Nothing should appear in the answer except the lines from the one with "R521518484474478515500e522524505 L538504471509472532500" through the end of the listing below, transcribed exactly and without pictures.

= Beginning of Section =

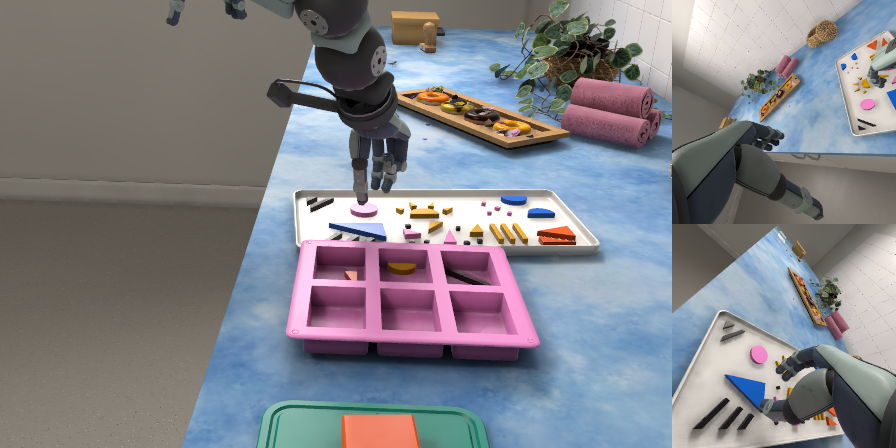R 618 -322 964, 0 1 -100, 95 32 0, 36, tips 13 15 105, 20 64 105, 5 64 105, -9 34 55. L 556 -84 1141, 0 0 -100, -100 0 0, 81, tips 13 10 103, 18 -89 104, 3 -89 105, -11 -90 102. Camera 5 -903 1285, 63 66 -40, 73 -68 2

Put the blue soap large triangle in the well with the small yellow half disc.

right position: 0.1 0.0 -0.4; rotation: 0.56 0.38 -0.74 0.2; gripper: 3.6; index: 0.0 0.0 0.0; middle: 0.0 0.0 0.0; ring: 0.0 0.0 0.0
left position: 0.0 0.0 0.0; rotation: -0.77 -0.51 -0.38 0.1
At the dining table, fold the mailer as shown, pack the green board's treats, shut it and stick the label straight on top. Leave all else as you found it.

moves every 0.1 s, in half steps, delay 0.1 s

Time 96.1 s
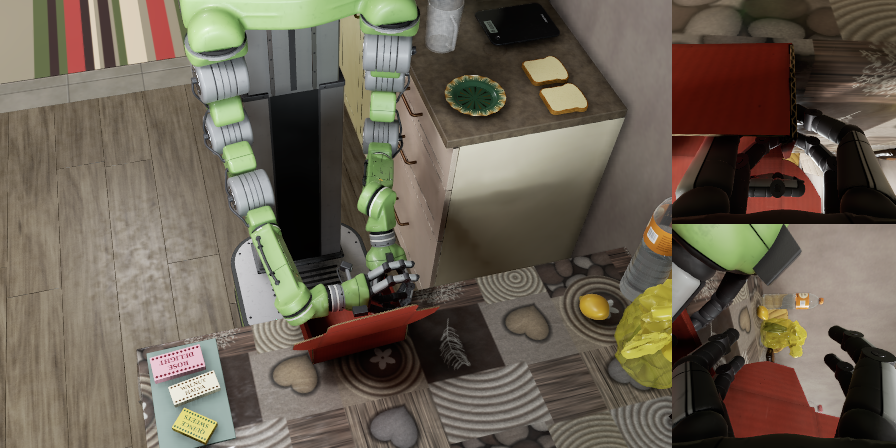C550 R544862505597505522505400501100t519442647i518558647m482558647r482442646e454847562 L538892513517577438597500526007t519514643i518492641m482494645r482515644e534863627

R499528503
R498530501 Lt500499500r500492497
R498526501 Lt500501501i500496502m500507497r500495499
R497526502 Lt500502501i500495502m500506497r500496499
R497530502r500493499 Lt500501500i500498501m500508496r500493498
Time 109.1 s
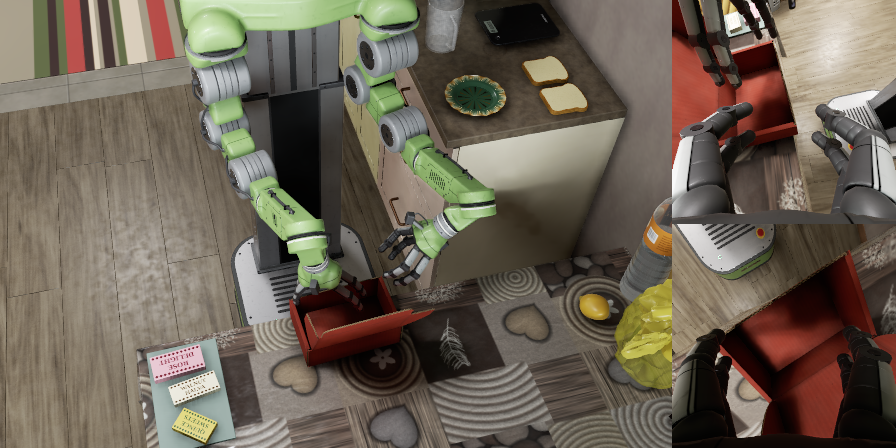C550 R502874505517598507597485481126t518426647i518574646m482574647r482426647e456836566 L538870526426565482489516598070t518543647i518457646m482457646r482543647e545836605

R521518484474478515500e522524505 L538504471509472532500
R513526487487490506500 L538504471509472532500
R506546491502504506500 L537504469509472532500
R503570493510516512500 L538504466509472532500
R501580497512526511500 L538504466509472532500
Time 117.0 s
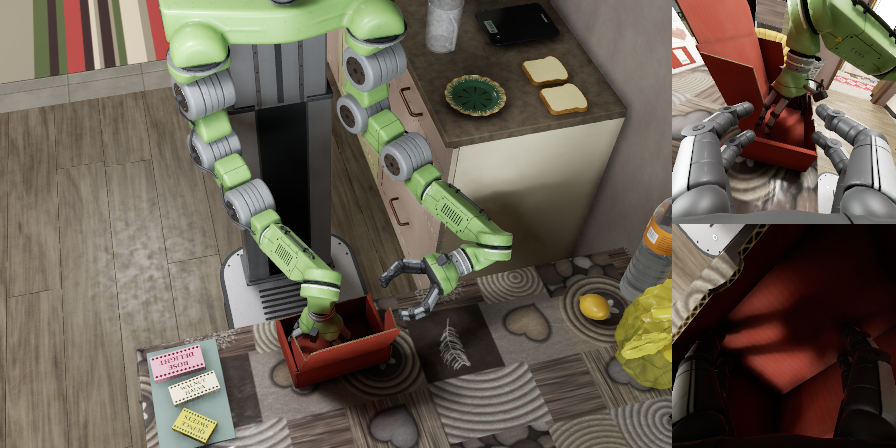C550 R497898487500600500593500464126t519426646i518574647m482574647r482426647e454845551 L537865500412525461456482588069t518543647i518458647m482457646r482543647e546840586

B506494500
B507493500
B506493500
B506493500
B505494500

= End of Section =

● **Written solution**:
R521518484474478515500e522524505 L538504471509472532500
R513526487487490506500 L538504471509472532500
R506546491502504506500 L537504469509472532500
R503570493510516512500 L538504466509472532500
R501580497512526511500 L538504466509472532500
Time 117.0 s
C550 R497898487500600500593500464126t519426646i518574647m482574647r482426647e454845551 L537865500412525461456482588069t518543647i518458647m482457646r482543647e546840586

B506494500
B507493500
B506493500
B506493500
B505494500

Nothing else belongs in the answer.